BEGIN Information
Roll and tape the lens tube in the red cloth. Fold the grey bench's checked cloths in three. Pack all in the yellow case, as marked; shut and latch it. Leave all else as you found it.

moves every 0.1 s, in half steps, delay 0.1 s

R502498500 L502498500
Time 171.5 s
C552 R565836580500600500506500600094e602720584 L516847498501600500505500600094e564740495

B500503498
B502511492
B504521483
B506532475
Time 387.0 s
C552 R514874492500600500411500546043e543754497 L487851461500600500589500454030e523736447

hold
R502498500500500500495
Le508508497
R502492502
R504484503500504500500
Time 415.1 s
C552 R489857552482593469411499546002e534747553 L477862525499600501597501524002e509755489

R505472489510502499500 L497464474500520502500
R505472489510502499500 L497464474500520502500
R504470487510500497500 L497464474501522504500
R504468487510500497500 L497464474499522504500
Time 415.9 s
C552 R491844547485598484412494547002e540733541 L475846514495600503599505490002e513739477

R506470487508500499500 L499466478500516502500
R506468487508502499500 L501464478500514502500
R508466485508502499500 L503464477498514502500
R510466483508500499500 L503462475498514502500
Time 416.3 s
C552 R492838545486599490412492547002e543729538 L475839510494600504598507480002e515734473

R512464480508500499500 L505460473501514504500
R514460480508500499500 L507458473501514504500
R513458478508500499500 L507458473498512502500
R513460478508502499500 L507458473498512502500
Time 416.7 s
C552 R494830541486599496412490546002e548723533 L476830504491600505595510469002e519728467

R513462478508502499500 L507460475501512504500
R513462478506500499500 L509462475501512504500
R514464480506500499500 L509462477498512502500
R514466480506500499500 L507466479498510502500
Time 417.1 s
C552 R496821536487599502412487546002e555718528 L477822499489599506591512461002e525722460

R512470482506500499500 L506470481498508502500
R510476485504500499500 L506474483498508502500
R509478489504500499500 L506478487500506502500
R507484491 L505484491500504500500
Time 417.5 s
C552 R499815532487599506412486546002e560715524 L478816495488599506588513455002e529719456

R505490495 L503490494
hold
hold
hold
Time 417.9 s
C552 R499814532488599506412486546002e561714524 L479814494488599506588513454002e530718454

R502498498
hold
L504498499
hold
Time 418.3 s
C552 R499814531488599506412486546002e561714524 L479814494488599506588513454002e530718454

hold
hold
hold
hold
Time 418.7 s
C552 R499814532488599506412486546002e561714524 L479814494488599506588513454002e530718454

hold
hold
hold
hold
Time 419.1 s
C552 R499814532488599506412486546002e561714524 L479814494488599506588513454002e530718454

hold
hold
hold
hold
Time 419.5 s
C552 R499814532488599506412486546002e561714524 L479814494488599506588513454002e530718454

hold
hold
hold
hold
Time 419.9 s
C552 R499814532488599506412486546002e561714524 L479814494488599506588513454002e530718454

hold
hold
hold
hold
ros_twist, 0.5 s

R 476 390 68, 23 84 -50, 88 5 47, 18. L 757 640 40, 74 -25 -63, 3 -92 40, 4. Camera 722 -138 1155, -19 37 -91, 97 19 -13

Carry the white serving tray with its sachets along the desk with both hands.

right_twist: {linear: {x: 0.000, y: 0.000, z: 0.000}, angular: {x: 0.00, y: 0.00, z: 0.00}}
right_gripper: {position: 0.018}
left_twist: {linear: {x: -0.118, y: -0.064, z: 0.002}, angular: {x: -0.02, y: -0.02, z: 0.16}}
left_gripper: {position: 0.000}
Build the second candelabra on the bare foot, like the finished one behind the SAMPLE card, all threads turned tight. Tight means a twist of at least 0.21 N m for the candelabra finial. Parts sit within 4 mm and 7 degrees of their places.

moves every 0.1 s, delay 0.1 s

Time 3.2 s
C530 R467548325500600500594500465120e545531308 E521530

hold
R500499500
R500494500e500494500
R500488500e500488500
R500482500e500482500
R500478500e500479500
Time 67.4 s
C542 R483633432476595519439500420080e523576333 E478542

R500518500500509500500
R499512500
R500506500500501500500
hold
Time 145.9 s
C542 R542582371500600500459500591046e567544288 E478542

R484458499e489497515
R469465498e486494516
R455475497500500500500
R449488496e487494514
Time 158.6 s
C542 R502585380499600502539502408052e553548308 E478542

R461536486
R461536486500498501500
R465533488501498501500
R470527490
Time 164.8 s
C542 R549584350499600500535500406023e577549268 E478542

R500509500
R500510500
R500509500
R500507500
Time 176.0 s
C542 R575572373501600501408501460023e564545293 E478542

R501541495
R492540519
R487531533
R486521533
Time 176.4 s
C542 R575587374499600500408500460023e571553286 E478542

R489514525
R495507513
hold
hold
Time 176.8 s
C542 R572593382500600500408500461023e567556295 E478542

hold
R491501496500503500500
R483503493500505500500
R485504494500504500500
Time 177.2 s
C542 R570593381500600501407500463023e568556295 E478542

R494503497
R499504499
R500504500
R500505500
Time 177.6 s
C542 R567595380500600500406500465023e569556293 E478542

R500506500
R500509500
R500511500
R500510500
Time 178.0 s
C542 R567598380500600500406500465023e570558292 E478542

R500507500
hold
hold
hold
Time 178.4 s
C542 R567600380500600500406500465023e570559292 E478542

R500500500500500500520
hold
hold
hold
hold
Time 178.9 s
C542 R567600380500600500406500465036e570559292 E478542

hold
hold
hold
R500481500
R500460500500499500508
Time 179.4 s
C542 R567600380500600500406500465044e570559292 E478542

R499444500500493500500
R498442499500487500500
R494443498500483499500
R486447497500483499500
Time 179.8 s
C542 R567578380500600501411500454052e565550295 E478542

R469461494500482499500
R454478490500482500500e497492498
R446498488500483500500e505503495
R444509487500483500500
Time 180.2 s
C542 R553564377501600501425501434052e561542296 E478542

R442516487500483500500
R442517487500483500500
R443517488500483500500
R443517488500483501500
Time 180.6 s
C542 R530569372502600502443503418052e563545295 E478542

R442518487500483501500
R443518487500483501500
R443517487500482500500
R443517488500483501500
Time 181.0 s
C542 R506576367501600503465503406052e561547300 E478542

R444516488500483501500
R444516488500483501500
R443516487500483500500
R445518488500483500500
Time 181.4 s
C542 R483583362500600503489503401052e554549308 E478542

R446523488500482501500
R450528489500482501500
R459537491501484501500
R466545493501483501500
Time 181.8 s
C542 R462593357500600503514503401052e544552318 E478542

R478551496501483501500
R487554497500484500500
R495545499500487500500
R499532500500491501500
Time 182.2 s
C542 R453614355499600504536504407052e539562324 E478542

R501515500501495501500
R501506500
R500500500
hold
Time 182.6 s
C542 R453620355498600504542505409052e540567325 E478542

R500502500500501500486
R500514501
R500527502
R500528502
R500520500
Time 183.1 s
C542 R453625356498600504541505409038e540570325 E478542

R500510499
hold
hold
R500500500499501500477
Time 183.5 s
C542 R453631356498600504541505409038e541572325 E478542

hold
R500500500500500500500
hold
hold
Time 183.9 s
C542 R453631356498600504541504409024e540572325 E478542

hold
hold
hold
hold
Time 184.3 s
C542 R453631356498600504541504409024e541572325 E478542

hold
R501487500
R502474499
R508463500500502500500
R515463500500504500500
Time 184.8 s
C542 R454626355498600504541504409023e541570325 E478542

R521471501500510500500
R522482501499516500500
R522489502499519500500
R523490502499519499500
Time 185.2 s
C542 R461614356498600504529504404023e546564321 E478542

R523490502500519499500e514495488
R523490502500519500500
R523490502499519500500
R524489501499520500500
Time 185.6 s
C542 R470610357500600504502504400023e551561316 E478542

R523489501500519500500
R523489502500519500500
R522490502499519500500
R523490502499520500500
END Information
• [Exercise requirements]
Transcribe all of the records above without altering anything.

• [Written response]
Roll and tape the lens tube in the red cloth. Fold the grey bench's checked cloths in three. Pack all in the yellow case, as marked; shut and latch it. Leave all else as you found it.

moves every 0.1 s, in half steps, delay 0.1 s

R502498500 L502498500
Time 171.5 s
C552 R565836580500600500506500600094e602720584 L516847498501600500505500600094e564740495

B500503498
B502511492
B504521483
B506532475
Time 387.0 s
C552 R514874492500600500411500546043e543754497 L487851461500600500589500454030e523736447

hold
R502498500500500500495
Le508508497
R502492502
R504484503500504500500
Time 415.1 s
C552 R489857552482593469411499546002e534747553 L477862525499600501597501524002e509755489

R505472489510502499500 L497464474500520502500
R505472489510502499500 L497464474500520502500
R504470487510500497500 L497464474501522504500
R504468487510500497500 L497464474499522504500
Time 415.9 s
C552 R491844547485598484412494547002e540733541 L475846514495600503599505490002e513739477

R506470487508500499500 L499466478500516502500
R506468487508502499500 L501464478500514502500
R508466485508502499500 L503464477498514502500
R510466483508500499500 L503462475498514502500
Time 416.3 s
C552 R492838545486599490412492547002e543729538 L475839510494600504598507480002e515734473

R512464480508500499500 L505460473501514504500
R514460480508500499500 L507458473501514504500
R513458478508500499500 L507458473498512502500
R513460478508502499500 L507458473498512502500
Time 416.7 s
C552 R494830541486599496412490546002e548723533 L476830504491600505595510469002e519728467

R513462478508502499500 L507460475501512504500
R513462478506500499500 L509462475501512504500
R514464480506500499500 L509462477498512502500
R514466480506500499500 L507466479498510502500
Time 417.1 s
C552 R496821536487599502412487546002e555718528 L477822499489599506591512461002e525722460

R512470482506500499500 L506470481498508502500
R510476485504500499500 L506474483498508502500
R509478489504500499500 L506478487500506502500
R507484491 L505484491500504500500
Time 417.5 s
C552 R499815532487599506412486546002e560715524 L478816495488599506588513455002e529719456

R505490495 L503490494
hold
hold
hold
Time 417.9 s
C552 R499814532488599506412486546002e561714524 L479814494488599506588513454002e530718454

R502498498
hold
L504498499
hold
Time 418.3 s
C552 R499814531488599506412486546002e561714524 L479814494488599506588513454002e530718454

hold
hold
hold
hold
Time 418.7 s
C552 R499814532488599506412486546002e561714524 L479814494488599506588513454002e530718454

hold
hold
hold
hold
Time 419.1 s
C552 R499814532488599506412486546002e561714524 L479814494488599506588513454002e530718454

hold
hold
hold
hold
Time 419.5 s
C552 R499814532488599506412486546002e561714524 L479814494488599506588513454002e530718454

hold
hold
hold
hold
Time 419.9 s
C552 R499814532488599506412486546002e561714524 L479814494488599506588513454002e530718454

hold
hold
hold
hold
ros_twist, 0.5 s

R 476 390 68, 23 84 -50, 88 5 47, 18. L 757 640 40, 74 -25 -63, 3 -92 40, 4. Camera 722 -138 1155, -19 37 -91, 97 19 -13

Carry the white serving tray with its sachets along the desk with both hands.

right_twist: {linear: {x: 0.000, y: 0.000, z: 0.000}, angular: {x: 0.00, y: 0.00, z: 0.00}}
right_gripper: {position: 0.018}
left_twist: {linear: {x: -0.118, y: -0.064, z: 0.002}, angular: {x: -0.02, y: -0.02, z: 0.16}}
left_gripper: {position: 0.000}
Build the second candelabra on the bare foot, like the finished one behind the SAMPLE card, all threads turned tight. Tight means a twist of at least 0.21 N m for the candelabra finial. Parts sit within 4 mm and 7 degrees of their places.

moves every 0.1 s, delay 0.1 s

Time 3.2 s
C530 R467548325500600500594500465120e545531308 E521530

hold
R500499500
R500494500e500494500
R500488500e500488500
R500482500e500482500
R500478500e500479500
Time 67.4 s
C542 R483633432476595519439500420080e523576333 E478542

R500518500500509500500
R499512500
R500506500500501500500
hold
Time 145.9 s
C542 R542582371500600500459500591046e567544288 E478542

R484458499e489497515
R469465498e486494516
R455475497500500500500
R449488496e487494514
Time 158.6 s
C542 R502585380499600502539502408052e553548308 E478542

R461536486
R461536486500498501500
R465533488501498501500
R470527490
Time 164.8 s
C542 R549584350499600500535500406023e577549268 E478542

R500509500
R500510500
R500509500
R500507500
Time 176.0 s
C542 R575572373501600501408501460023e564545293 E478542

R501541495
R492540519
R487531533
R486521533
Time 176.4 s
C542 R575587374499600500408500460023e571553286 E478542

R489514525
R495507513
hold
hold
Time 176.8 s
C542 R572593382500600500408500461023e567556295 E478542

hold
R491501496500503500500
R483503493500505500500
R485504494500504500500
Time 177.2 s
C542 R570593381500600501407500463023e568556295 E478542

R494503497
R499504499
R500504500
R500505500
Time 177.6 s
C542 R567595380500600500406500465023e569556293 E478542

R500506500
R500509500
R500511500
R500510500
Time 178.0 s
C542 R567598380500600500406500465023e570558292 E478542

R500507500
hold
hold
hold
Time 178.4 s
C542 R567600380500600500406500465023e570559292 E478542

R500500500500500500520
hold
hold
hold
hold
Time 178.9 s
C542 R567600380500600500406500465036e570559292 E478542

hold
hold
hold
R500481500
R500460500500499500508
Time 179.4 s
C542 R567600380500600500406500465044e570559292 E478542

R499444500500493500500
R498442499500487500500
R494443498500483499500
R486447497500483499500
Time 179.8 s
C542 R567578380500600501411500454052e565550295 E478542

R469461494500482499500
R454478490500482500500e497492498
R446498488500483500500e505503495
R444509487500483500500
Time 180.2 s
C542 R553564377501600501425501434052e561542296 E478542

R442516487500483500500
R442517487500483500500
R443517488500483500500
R443517488500483501500
Time 180.6 s
C542 R530569372502600502443503418052e563545295 E478542

R442518487500483501500
R443518487500483501500
R443517487500482500500
R443517488500483501500
Time 181.0 s
C542 R506576367501600503465503406052e561547300 E478542

R444516488500483501500
R444516488500483501500
R443516487500483500500
R445518488500483500500
Time 181.4 s
C542 R483583362500600503489503401052e554549308 E478542

R446523488500482501500
R450528489500482501500
R459537491501484501500
R466545493501483501500
Time 181.8 s
C542 R462593357500600503514503401052e544552318 E478542

R478551496501483501500
R487554497500484500500
R495545499500487500500
R499532500500491501500
Time 182.2 s
C542 R453614355499600504536504407052e539562324 E478542

R501515500501495501500
R501506500
R500500500
hold
Time 182.6 s
C542 R453620355498600504542505409052e540567325 E478542

R500502500500501500486
R500514501
R500527502
R500528502
R500520500
Time 183.1 s
C542 R453625356498600504541505409038e540570325 E478542

R500510499
hold
hold
R500500500499501500477
Time 183.5 s
C542 R453631356498600504541505409038e541572325 E478542

hold
R500500500500500500500
hold
hold
Time 183.9 s
C542 R453631356498600504541504409024e540572325 E478542

hold
hold
hold
hold
Time 184.3 s
C542 R453631356498600504541504409024e541572325 E478542

hold
R501487500
R502474499
R508463500500502500500
R515463500500504500500
Time 184.8 s
C542 R454626355498600504541504409023e541570325 E478542

R521471501500510500500
R522482501499516500500
R522489502499519500500
R523490502499519499500
Time 185.2 s
C542 R461614356498600504529504404023e546564321 E478542

R523490502500519499500e514495488
R523490502500519500500
R523490502499519500500
R524489501499520500500
Time 185.6 s
C542 R470610357500600504502504400023e551561316 E478542

R523489501500519500500
R523489502500519500500
R522490502499519500500
R523490502499520500500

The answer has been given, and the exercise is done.